Image of people discussing the data and analytics on a laptop screen.

The NHS Counter Fraud Authority (NHSCFA) is an intelligence-led organisation... intelligence that is born of information. Any information that the NHSCFA receives in the form of data is analysed by the Information Analytics (IA) team. This article is a brief summary of the work we do to access and use NHS data.

Our process has been recognised as an example of best practice and has been adapted to contribute to counter fraud analytics guidance produced for the wider public sector by the Cabinet Office. Their guidance is now available and has been presented at major counter fraud events, including the Counter Fraud conferences of CallCredit (now Transunion) and Portsmouth University (you can request it directly from the Cabinet Office by emailing fraud.data@cabinetoffice.gov.uk ).

Data sources

Only a small part of the data we analyse is owned directly by the NHSCFA. This is data from our own data collection sources such as the Fraud and Corruption Reporting Line, our online fraud reporting tool and FIRST. FIRST is a case management system used by Local Counter Fraud Specialists (LCFSs) and NHSCFA investigators.

The vast majority of the data we use for analytical exercises must be sought and gathered from external sources. In the past, this has included dental treatment data (to identify split treatment claims), NHS trust invoice data (to identify duplicate invoices) and patient list summary data – so the context can vary greatly!

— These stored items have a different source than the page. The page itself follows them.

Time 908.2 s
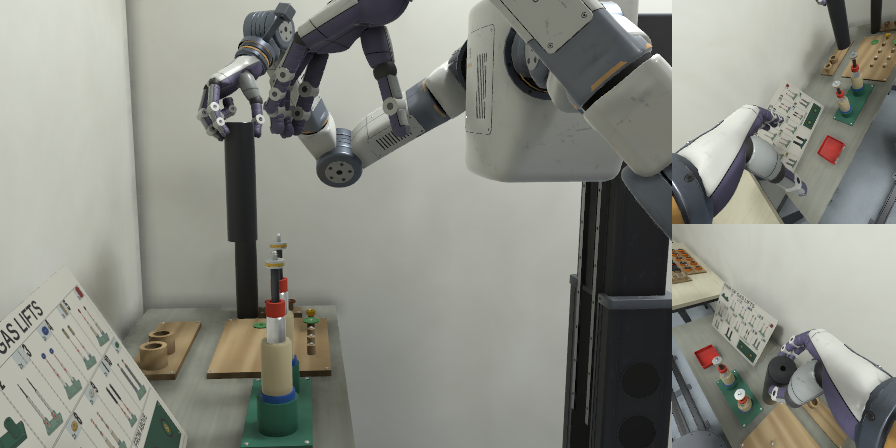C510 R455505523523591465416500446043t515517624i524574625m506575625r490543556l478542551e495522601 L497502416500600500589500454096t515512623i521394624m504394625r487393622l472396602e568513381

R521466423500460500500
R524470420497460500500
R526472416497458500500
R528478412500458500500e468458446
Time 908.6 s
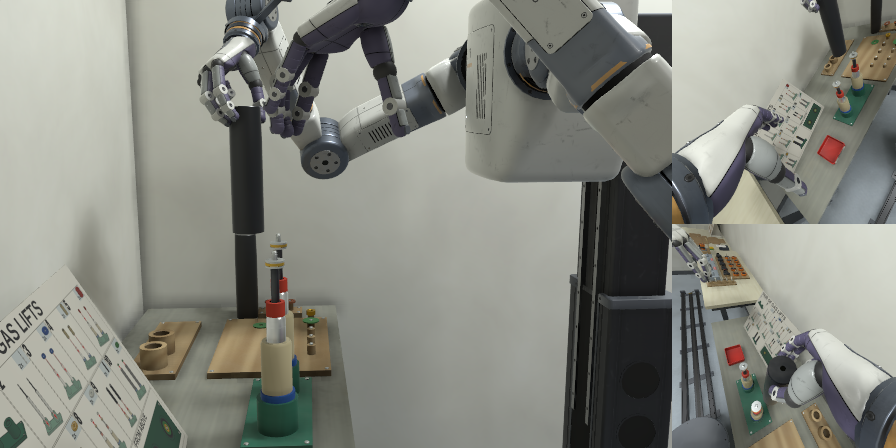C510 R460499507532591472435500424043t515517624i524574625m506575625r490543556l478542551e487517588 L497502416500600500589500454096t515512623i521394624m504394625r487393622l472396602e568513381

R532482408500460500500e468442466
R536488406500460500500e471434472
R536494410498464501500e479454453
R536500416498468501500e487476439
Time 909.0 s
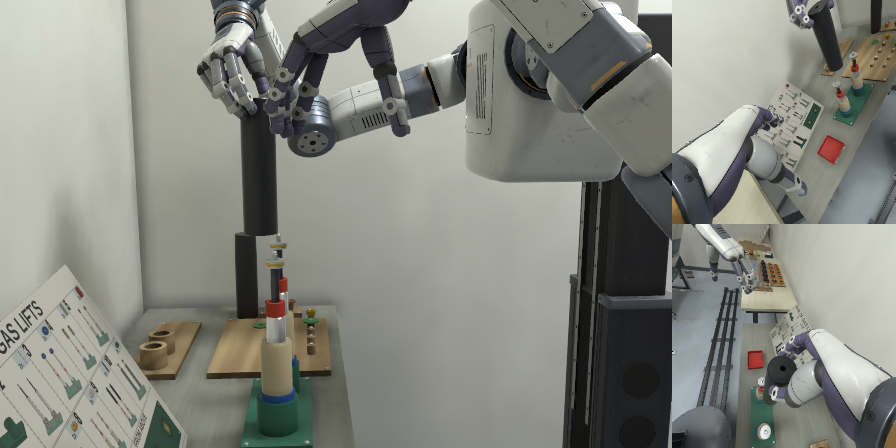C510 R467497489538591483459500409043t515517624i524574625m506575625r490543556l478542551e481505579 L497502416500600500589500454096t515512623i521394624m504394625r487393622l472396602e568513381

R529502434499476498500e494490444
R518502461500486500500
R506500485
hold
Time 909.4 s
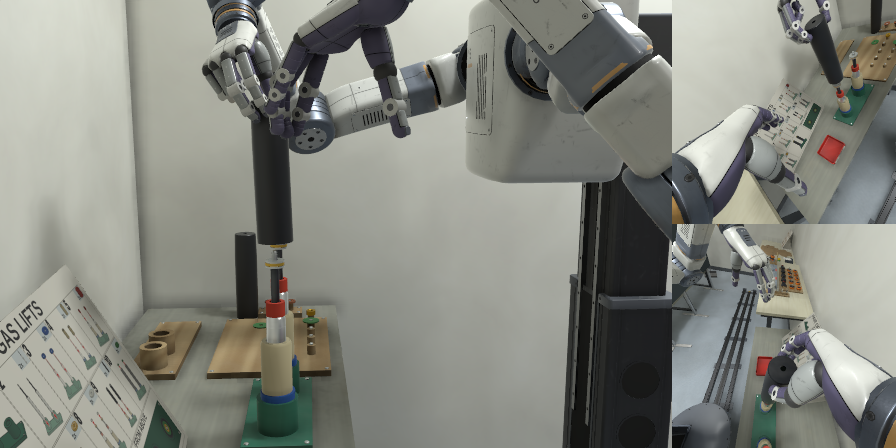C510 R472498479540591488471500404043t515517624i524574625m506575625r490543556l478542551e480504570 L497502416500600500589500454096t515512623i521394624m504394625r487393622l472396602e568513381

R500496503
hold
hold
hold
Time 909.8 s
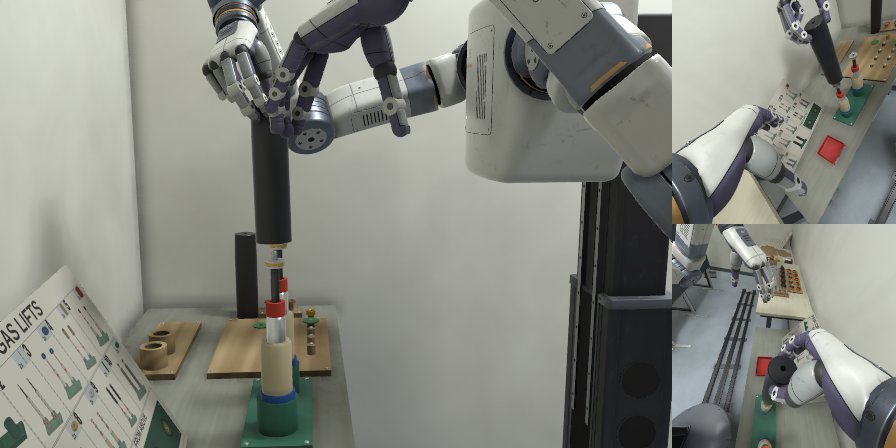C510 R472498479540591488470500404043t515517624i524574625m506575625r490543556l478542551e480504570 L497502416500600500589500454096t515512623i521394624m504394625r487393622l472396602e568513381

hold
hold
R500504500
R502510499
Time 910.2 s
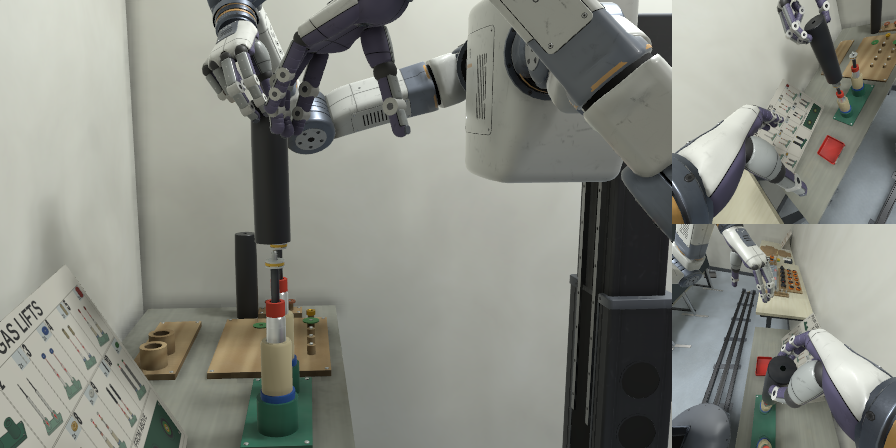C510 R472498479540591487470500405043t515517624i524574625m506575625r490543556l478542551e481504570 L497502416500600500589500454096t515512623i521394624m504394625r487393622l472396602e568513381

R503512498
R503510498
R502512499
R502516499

Some data is open source or published, and as such, is readily available from other organisations (such as NHS England and NHS Digital). Other data requires information sharing agreements and formalized data shares. No matter where we source our data from, whether it’s in the NHS or outside of it, we need to make sure we seek and obtain it appropriately. We therefore have a strict process to identify, access, and use data effectively while meeting our responsibilities in terms of how the data is gathered and used.

Aims and objectives of data gathering

In the initial stages of planning a project, we set aims and objectives based on the NHSCFA’s strategic intelligence assessment (SIA). We define our broader aims based on the fraud risks identified in the SIA, and set more detailed business plan objectives to tackle those risks.

Objectives within wide thematic areas (e.g. procurement fraud) will need to be broken down to identify the various possibilities for fraudulent behavior that may exist within the area (e.g. duplicate invoicing, invoice splitting, supplier fraud). This enables us to determine the most effective and productive type of exercise to identify fraud.

We always need to be cautious when using the term 'fraud' in relation to any findings from data analysis. First of all, administrative errors and other non-malicious activity can appear identical to fraud in data outputs. Secondly, the burden of proof required to establish an offence of 'fraud' can only be met in a court of law. For these reasons, we often use the term 'outliers' to refer to findings which may be indicative of fraudulent behavior and may merit further investigation.

Research and planning

Once aims and objectives have been agreed, research is carried out on the subject and the data that is available in relation to it. Some of the questions we tend to ask are:

  • Do we know what data is needed to meet the desired objectives?
  • Who owns or produces this data?
  • Is the data open source and/or published and within the public domain?
  • Does the data contain personal data about NHS staff, patients or contractors?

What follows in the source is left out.